Memoires de M. Joseph Prudhomme, par HENRI MONNIER. 2 vols. Paris. 1857.
This is not what is commonly called memoires,—to wit, historical recollections modified by the subjective impressions of eyewitnesses to the past; it is rather a novel or romance in the form of memoires, ridiculing the predominant bourgeoisie of the Old World, and sketching the whole life of a bourgeois, from infancy to green old age. For readers, who, through travel in Europe and acquaintance with French literature and tastes, are enabled to understand the many nice allusions contained in this novel, it is a very entertaining book.
1. Kraft und Stoff. By G. BUeCHNER. Fourth edition. 1857.
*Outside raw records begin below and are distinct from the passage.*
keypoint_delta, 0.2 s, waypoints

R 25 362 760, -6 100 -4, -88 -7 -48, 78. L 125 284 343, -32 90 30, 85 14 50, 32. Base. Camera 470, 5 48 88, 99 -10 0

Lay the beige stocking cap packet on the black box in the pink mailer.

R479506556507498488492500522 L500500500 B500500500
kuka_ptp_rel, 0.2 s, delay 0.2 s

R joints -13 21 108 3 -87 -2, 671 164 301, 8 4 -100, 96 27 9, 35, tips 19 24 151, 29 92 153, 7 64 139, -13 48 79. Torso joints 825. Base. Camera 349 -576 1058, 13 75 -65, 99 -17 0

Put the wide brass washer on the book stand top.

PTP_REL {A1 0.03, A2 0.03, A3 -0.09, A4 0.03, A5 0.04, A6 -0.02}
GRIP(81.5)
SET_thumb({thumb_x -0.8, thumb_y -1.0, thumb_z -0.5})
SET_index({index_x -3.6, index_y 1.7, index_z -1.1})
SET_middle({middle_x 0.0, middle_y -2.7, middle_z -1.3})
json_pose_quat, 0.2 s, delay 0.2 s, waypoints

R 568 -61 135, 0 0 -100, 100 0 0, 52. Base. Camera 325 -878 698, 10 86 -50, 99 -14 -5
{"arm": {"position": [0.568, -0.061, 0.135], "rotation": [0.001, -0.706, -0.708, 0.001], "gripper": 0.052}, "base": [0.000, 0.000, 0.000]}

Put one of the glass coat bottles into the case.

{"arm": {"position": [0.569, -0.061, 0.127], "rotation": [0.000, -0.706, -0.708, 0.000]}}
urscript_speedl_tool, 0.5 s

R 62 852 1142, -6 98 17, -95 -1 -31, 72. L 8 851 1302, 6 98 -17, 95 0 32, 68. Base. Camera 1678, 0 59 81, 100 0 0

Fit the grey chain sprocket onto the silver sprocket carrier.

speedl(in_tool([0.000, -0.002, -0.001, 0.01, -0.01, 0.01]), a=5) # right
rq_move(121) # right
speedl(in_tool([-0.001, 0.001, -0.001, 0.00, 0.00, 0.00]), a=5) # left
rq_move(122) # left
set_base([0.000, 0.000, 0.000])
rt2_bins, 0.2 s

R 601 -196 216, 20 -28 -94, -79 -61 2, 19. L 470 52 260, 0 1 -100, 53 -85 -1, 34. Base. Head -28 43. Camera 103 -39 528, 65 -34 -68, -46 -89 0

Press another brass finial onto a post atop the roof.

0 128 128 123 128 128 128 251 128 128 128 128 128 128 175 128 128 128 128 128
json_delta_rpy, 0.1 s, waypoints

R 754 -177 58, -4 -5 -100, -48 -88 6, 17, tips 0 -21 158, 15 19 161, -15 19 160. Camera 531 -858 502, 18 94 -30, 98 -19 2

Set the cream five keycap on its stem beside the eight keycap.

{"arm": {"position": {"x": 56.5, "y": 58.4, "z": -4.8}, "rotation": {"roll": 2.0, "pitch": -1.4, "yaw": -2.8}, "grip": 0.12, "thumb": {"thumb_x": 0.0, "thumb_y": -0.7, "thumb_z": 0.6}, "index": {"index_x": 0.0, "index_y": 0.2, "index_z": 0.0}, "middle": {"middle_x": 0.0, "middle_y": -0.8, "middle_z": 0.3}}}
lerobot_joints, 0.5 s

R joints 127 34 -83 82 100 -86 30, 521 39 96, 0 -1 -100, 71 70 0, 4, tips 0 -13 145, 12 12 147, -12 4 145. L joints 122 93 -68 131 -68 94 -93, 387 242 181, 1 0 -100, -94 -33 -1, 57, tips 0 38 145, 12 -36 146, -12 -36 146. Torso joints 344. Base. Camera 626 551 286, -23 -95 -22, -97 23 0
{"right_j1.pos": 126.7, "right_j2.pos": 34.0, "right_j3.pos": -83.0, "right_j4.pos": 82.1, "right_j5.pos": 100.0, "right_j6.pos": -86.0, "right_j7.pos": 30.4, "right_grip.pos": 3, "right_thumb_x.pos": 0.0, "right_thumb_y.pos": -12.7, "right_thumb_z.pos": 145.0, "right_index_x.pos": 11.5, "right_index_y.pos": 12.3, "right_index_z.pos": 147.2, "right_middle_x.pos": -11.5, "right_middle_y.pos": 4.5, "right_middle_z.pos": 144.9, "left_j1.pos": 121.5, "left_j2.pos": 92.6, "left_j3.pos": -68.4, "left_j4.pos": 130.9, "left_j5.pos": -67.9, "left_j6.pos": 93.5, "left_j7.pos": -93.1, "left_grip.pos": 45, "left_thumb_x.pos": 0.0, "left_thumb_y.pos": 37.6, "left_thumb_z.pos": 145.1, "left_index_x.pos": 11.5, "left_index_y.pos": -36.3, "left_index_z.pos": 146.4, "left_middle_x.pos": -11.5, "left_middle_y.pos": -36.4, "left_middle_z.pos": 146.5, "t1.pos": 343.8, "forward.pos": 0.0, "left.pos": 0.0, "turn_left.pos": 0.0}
2. Materie und Geist. By the same. 1857.
It is certainly a remarkable sign of the times, that a book treating of purely scientific matters,—physiological facts and ideas,—like the first of these, of which the second is the complement, should in a very few years have attained to its fourth edition in Germany. All those works on Natural Science, by Alexander von Humboldt, Oersted, Du Bois-Raymond, Cotta, Vogt, Moleschott, Buechner, Rossmaessler, Ule, Mueller, and others, which have appeared since the Revolution of 1848, uniting a more popular and intelligible style with a purely scientific treatment of the matter-of-fact, irrespective of the religious and political dogmas that conflict with the results of natural science, have met with decided success in Germany and France. They are extensively read and appreciated, even by the less educated and learned classes. Among these works, that of Buechner ranks high, and it is therefore strange that we have seen it hitherto reviewed in no American journal. This may serve us as an excuse for noticing this fourth edition, though it is little improved over the former ones. It exhibits the last results of the science of physiology, in a scientific, but rather popular method of exposition. There is quite a hive of new ideas and intuitions contained in it,—ideas conflicting, it is true, with many received dogmas, and irreconcilable with orthodoxy; but it is of no use to shut our eyes to these ideas, as though the danger threatening from this side could be averted by imitating the policy of the ostrich. They should be faced and examined; the danger is far greater from ignoring them. It is impossible that ideas, largely entertained and cultivated by a nation so expert in thinking, so versed in science and literature as the Germans, should have no interest for the great, intelligent American public. Natural Science may be said to form, at present, an integral portion of the religion of the Germans. It is, at least, a matter of ethnological and historical interest to learn in what regions of thought and speculation our German contemporaries are at home, and wherein they find their mental happiness and delight.